Estudo retrospectivo para análise de um sistema de risco clínico-genômico em amostras de biópsia de próstata ou prostatectomia de 6928 pacientes com câncer de próstata localizado de uma coorte multicêntrica. Foi realizada análise da expressão gênica de 22 biomarcadores para classificar os pacientes nos grupos de risco (baixo, intermediário e alto) do sistema clínico-genômico em comparação com sistemas de risco atualmente utilizados (p. ex. NCCN e CAPRA). OS resultados demonstraram um melhor índice-C em comparação com a classificação NCCN e CAPRA (0,84 vs 0,71 vs 0,71, respectivamente) e que 33,4% dos pacientes foram reclassificados com base nesta nova classificação.

Comentário: O estudo demonstra que a integração de análise da expressão gênica aos critérios clínicos de risco já estabelecidos, aumenta a acurácia na definição prognóstica e é capaz de realizar melhor estratificação entre pacientes de risco baixo, intermediário e alto. Para incorporação destes dados ainda é necessária validação dos dados em coorte independente prospectiva.

Estudo 5 – Extended versus limited pelvic lymphadenectomy during radical prostatectomy for intermediate- and high-risk prostate cancer: Early outcomes from a randomized controlled phase III study. First Author: Jean Felipe Prodocimo Lestingi. Abstract# 5018.

Estudo brasileiro unicêntrico de fase 3 que randomizou 291 pacientes com câncer de próstata localizado de risco intermediário ou alto, para realização de linfadenectomia limitada ou extendida durante a prostatectomia radical. Neste estudo, as características dos pacientes foram bem balanceadas entre os grupos, inclusive com relação ao estadiamento patológico T e percentual de pacientes com margem positiva. Entretanto, pacientes submetidos a linfadenectomia extendida tiveram maior percentual de comprometimento linfonodal (15,9% vs 4,1%). Em termos de toxicidade, houve maior sangramento e complicações pós operatórias no grupo da linfadenectomia extendida (8,3% vs 2,7% complicações Clavien ≥ 3). Apesar do maior número de metástases linfonodais no grupo da linfadenectomia extendida, não houve diferença em sobrevida livre de recorrência bioquímica entre os grupos no seguimento de 35,2 meses.

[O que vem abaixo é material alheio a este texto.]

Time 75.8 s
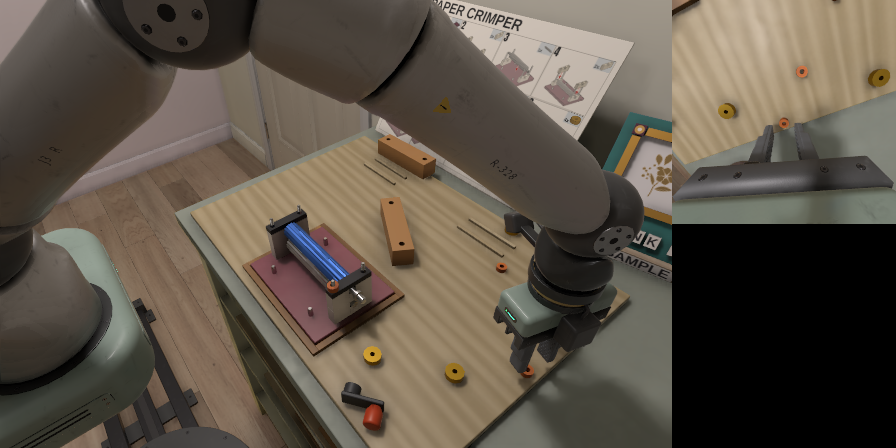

Comentário: Interessante observar o maior número de pacientes com comprometimento linfonodal patológico no grupo que realizou linfadenectomia extendida, mas sem diferença significativa na taxa de recidiva bioquímica. Dado o seguimento o seguimento ainda curto para o desfecho primário de sobrevida livre de recidiva bioquímica em 5 anos, ainda não se pode concluir que as duas modalidades de linfadenectomia são semelhantes.

Diogo Assed Bastos, MD.
Membro Titular do Centro de Oncologia do Hospital Sírio-Libanês e Médico Oncologista do Serviço de Uro-Oncologia do Instituto do Câncer do Estado de São Paulo (ICESP).